Thursday, October 11, 2012

do you have a spiritual practice?

Sarah recently joined me at Sonoma Ashram where she was a part of  our most recent yoga teacher training. Sarah is near and dear to my yogini heart and I just knew she would love this sweet place as I do. Please enjoy this thoughtful post from her. It's pretty perfect. I'm especially thankful that she got to spend some time with Babaji, the monk who founded and resides at Sonoma Ashram. Sarah also took these pretty photos around the property at the Ashram.

Many yoga students have asked me about my time and experiences at the Ashram. It is my hope and plan to share much more about this sweet place. One questions I get often is about taking a personal retreat at the Ashram. If this is something that interests you, you can read more details here. Enjoy Friend.



“Do you have a spiritual practice?” was the gentle question posed to me by Babaji as I sat with him at the Ashram just four short weeks ago.

My six days at the Ashram out in California were transformative.  I got to meet Babaji.  I got to slow my pace of life down, to simplify and un-complicate the schedule of my day. 

I got to spend time practicing yoga,
teaching yoga,
connecting to the people around me at the Ashram through seva (service),
meditating and practicing Puja at sunrise and sunset.
I had lots of time to just be.
 

I walked through the labyrinth and gardens.
I rested.
I reconnected with myself…

…as I disconnected from the busy-ness of my everyday life back in Kentucky.

And you know what? Turns out that all of that rest and simplification of my day allowed space.

Space for peace
And space for joy
To settle deeply into my heart.

Space to connect with my spirit. 
To shyly wave and smile at that part of me that transcends the do-to list, and all the other small things of my day to day.
 
The part of me that reminds me that I am whole.  I am complete.  I am perfection.

Back to that question…“Do you have a spiritual practice?”

My mind raced.  “Well, sure… I meditate, I do breath work, and I have my yoga practice…” I trailed off.  Babaji smiled a patient smile as I floundered to explain.

But the truth is I didn’t have a spiritual practice.  And I had no idea what it would take to start one.

How does one start a spiritual practice, exactly? And why is a spiritual practice important?
 

A few days after returning home from the Ashram and California, I started to understand the importance of a spiritual practice.

A few days after that deep peace and joy had settled into my heart in the sweet space of the Ashram, I found that I started to lose that peace back in Kentucky. 

I felt downright grumpy.

The busy-ness of my days was trying my patience.  I started to “sweat the small stuff” again.  What the hell happened? I asked myself.  How could I have so quickly lost my way again?

I felt like I had toppled off a mountaintop experience (my time at the Ashram), and found myself looking up trying to figure out just how I’d managed to lose that peace and joy so quickly.

And, in the midst of my internal questioning, I remembered Babji’s question to me… “Do you have a spiritual practice?”

Oh yes.  That’s right.  Hm.  Perhaps there might be something to that…

Reflecting back on my Ashram experience, I had this opportunity for simplicity. And this simplicity created the space for me to connect to spirit, to realize how whole and complete and perfect I already am, and to allow my natural state of peace and joy to bubble up and spill out of me.

Whoa.  So how could I possibly bring what I learned at the Ashram into my daily life here in Kentucky?

Babaji encourages anyone interested in starting a spiritual practice to commit to a very simple daily practice.  Here it is: three mind-full breaths.  Three mind-full breaths, you say…that’s it?

That’s simple, Sarah, you say to me.

Not so fast, I say to you.  I carried this intention home with me from California.  Three mind-full breaths, I thought…piece of cake.
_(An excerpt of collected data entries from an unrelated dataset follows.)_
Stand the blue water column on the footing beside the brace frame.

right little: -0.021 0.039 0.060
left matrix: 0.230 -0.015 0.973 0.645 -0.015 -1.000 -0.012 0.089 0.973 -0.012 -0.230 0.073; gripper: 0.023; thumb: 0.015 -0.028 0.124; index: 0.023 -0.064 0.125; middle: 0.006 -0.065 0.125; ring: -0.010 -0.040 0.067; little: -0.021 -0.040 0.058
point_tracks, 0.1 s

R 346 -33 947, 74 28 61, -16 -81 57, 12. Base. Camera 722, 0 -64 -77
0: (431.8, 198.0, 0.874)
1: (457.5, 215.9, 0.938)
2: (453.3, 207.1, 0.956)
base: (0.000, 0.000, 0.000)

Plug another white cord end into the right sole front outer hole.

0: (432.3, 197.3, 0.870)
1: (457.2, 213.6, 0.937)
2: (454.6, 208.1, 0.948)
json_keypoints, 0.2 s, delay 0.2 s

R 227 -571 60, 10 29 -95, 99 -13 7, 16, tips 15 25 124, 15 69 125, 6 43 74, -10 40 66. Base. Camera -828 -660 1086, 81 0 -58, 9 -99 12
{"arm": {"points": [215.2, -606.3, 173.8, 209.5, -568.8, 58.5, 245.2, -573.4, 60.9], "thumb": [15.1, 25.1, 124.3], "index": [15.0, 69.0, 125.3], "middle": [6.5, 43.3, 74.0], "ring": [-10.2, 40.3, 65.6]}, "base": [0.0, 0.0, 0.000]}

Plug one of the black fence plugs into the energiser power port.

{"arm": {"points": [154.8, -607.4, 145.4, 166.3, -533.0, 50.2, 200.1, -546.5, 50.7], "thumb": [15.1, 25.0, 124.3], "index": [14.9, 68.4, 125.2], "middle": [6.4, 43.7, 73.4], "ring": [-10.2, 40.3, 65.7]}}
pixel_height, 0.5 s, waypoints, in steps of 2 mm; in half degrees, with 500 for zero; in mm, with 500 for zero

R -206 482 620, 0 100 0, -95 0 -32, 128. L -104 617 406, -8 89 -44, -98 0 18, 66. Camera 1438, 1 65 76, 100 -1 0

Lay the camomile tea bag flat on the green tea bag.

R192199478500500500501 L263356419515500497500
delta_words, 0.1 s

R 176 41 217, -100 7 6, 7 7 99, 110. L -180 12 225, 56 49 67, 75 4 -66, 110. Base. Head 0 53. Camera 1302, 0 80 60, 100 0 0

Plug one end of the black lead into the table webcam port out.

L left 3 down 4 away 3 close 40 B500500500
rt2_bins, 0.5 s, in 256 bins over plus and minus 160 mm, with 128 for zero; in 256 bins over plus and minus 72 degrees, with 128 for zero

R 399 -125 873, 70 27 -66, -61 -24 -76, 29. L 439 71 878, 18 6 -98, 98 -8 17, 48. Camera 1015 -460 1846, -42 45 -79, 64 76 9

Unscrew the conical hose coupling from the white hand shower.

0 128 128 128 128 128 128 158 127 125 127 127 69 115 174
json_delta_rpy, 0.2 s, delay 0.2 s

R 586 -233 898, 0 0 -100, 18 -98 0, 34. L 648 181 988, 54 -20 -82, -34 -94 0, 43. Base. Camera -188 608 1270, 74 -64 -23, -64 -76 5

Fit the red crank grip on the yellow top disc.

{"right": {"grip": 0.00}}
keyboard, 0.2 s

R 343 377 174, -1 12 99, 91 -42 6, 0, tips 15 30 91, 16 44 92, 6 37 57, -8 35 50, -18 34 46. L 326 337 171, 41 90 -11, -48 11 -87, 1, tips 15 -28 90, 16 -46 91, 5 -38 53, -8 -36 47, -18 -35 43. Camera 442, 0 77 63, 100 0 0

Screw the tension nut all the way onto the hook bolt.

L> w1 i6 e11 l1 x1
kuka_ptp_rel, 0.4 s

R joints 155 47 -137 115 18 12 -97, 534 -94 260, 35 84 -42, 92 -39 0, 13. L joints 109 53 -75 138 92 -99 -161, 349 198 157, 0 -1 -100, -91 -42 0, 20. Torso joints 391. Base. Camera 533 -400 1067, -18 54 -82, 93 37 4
The idea is that upon waking in the morning, to pull yourself into a seated position (in bed is fine), and to take three mind-full breaths.  That’s it.

In the first week I was home, I think I managed to remember this about 5 out of the 7 days.  One morning, I was driving to work before I realized I’d forgotten to take my three mind-full breaths. Whoops.  At the stoplight, I took my breaths.

After two weeks of this practice of three mind-full breaths, I was craving more. 

I remembered how when I was at the Ashram, upon finishing my dinner, I would find myself really looking forward to sitting down in the temple and getting quiet to meditate as the sun set and twilight rose.  Those sweet moments to connect to my spirit before settling down to sleep.

So I have established for myself a daily spiritual practice.
 

It doesn’t matter what I do (Although I put some though into it before beginning.  For me, it involves incense, a mudra, my prayer beads, and some time with my breath).  It doesn’t matter how long I do it (For me, it is averaging about 10-15 minutes) or when I do it (For me, it is first thing in the morning upon waking).

What matters is that I connect to spirit.  That what I do has meaning to me.  And that I make the space to do it every day.  No excuses.
And I am once again finding that peace and joy within me.  And I am remembering my wholeness, my completeness, and my perfection.

My spiritual practice becomes the thread that I can return to when I start to forget my peace or my joy.

So, I ask you the same question…Do you have a spiritual practice?